Élisabeth Borne, ministre chargée des transports. Monsieur le député, vous avez interrogé M. le ministre de l'économie et des finances, mais le risque minier relève du ministère de la transition écologique et solidaire.
M. le ministre de la transition écologique et solidaire est pleinement conscient des responsabilités de l'État dans la gestion des risques miniers après la fin de l'exploitation. Le ministère de la transition écologique et solidaire consacre ainsi, chaque année, près de 40 millions d'euros à la réparation des dommages miniers et à la prévention des risques miniers, qu'il s'agisse de surveillance ou de travaux de mise en sécurité.
Concernant plus particulièrement le bassin houiller lorrain, outre l'arrêt de l'exploitation minière, le secteur connaît depuis le début des années 2000 une baisse significative du taux de prélèvement dans la nappe des industries et des collectivités. La remontée constatée de la nappe, qui tend à retrouver son niveau naturel, n'a donc pas pour seule origine l'ancienne exploitation minière. Cependant, pour faire face à ce phénomène, l'État a, depuis 2009, entrepris et financé des travaux de pompage et de traitement des eaux pour un montant de 7,4 millions d'euros.

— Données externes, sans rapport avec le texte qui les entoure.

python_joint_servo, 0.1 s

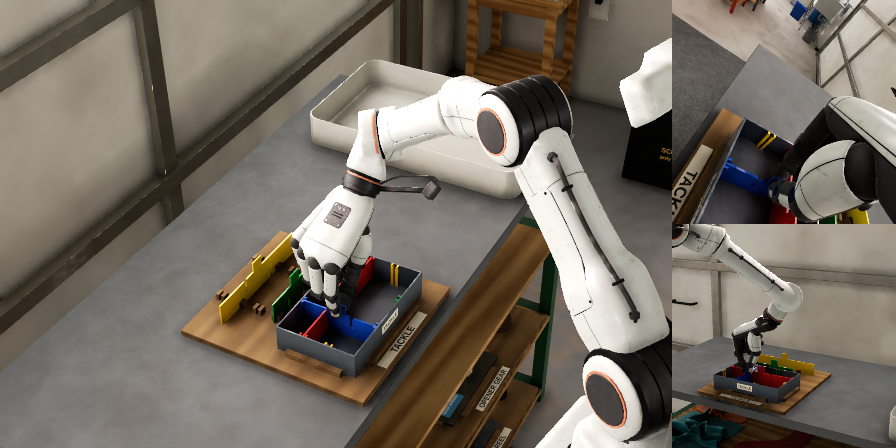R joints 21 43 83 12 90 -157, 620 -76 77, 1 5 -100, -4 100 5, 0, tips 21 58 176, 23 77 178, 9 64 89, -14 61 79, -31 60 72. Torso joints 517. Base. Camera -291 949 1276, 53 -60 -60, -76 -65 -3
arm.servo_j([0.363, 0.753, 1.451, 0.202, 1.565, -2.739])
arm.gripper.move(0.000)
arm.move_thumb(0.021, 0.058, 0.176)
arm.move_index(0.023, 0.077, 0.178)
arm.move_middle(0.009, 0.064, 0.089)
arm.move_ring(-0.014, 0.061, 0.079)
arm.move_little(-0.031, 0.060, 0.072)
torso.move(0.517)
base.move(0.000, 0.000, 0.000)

L'État effectue également la surveillance, au travers d'un réseau de piézomètres, du secteur ouest du bassin houiller lorrain, qui est le plus immédiatement touché par la remontée de nappe. Par ailleurs, dans ce secteur, les zones affaissées à la suite de l'exploitation minière ne sont pas les seules concernées par le risque d'inondation. C'est pourquoi l'État a prévu de recourir à l'établissement d'un Plan de prévention des risques d'inondation – PPRI – sur l'ensemble du bassin houiller lorrain, qu'il s'agisse de zones affaissées ou non affaissées, et quel que soit le type d'inondation, par débordement ou par remontée de nappe.
La prescription de ce PPRI ne remet pas en cause la responsabilité de l'État en matière d'après-mine. Par conséquent, concernant spécifiquement les zones affaissées à la suite de l'ancienne exploitation minière, et même en l'absence de Plan de prévention des risques miniers, si des mesures de prévention collective s'avèrent nécessaires pour éviter un dégât d'origine minière, elles continueront à être mises en œuvre et financées par l'État au titre de l'après-mine.

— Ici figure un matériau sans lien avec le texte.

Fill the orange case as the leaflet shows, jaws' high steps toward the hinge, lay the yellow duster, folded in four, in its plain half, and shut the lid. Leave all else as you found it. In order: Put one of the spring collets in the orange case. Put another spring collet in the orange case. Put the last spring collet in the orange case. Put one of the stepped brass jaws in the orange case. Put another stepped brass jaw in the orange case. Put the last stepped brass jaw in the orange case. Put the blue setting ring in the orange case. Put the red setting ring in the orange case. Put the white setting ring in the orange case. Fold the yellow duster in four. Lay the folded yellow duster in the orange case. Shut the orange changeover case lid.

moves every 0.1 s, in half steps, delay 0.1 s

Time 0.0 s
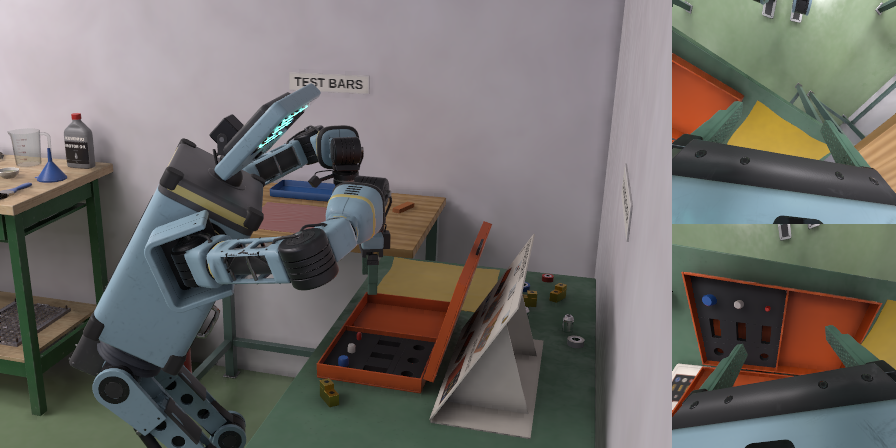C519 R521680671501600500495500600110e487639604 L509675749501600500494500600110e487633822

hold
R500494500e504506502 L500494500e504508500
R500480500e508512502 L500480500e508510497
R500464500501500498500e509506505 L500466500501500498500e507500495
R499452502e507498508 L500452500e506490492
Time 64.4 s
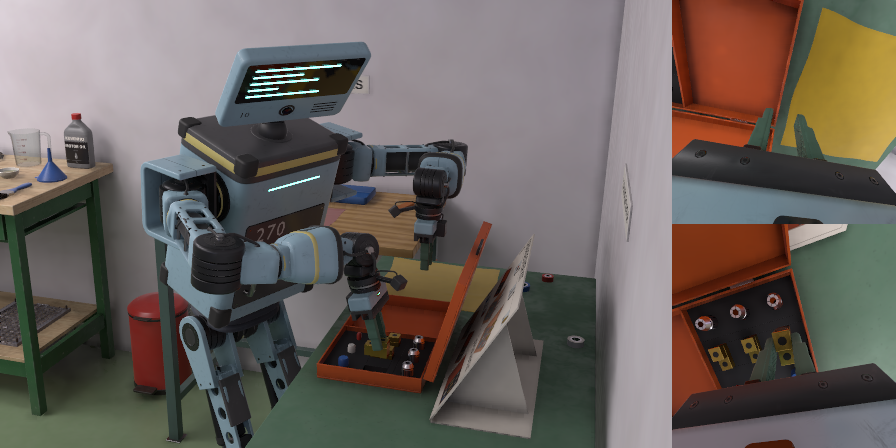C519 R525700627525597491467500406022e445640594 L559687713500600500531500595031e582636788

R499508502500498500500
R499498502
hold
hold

En dehors de ces cas de prévention liée à l'activité minière passée, l'avantage d'établir un PPRI réside dans l'éventuelle intervention du Fonds de prévention des risques naturels majeurs – FPRNM – qui ne peut s'envisager que dans le cas d'un risque naturel, défini à l'article L. 562-1 du code de l'environnement, dont les inondations font partie.
Ainsi, l'État assume déjà pleinement sa responsabilité en matière d'après-mine. Il prend et continuera à prendre les mesures nécessaires pour faire face au phénomène d'inondation en zone affaissée, même si celui-ci n'est pas exclusivement d'origine minière. Quant aux mesures qui pourraient être prescrites aux particuliers, notamment aux habitants de Rosbruck, pour faire face au risque naturel d'inondation, il est important de préciser que leur coût ne peut dépasser 10 % de la valeur vénale des biens concernés.
Par ailleurs, l'État, via le FPRNM, pourra participer au financement de ces mesures à hauteur de 40 % pour les biens à usage d'habitation ou à hauteur de 20 % pour les biens utilisés dans le cadre d'activités professionnelles pour les entreprises de moins de vingt salariés.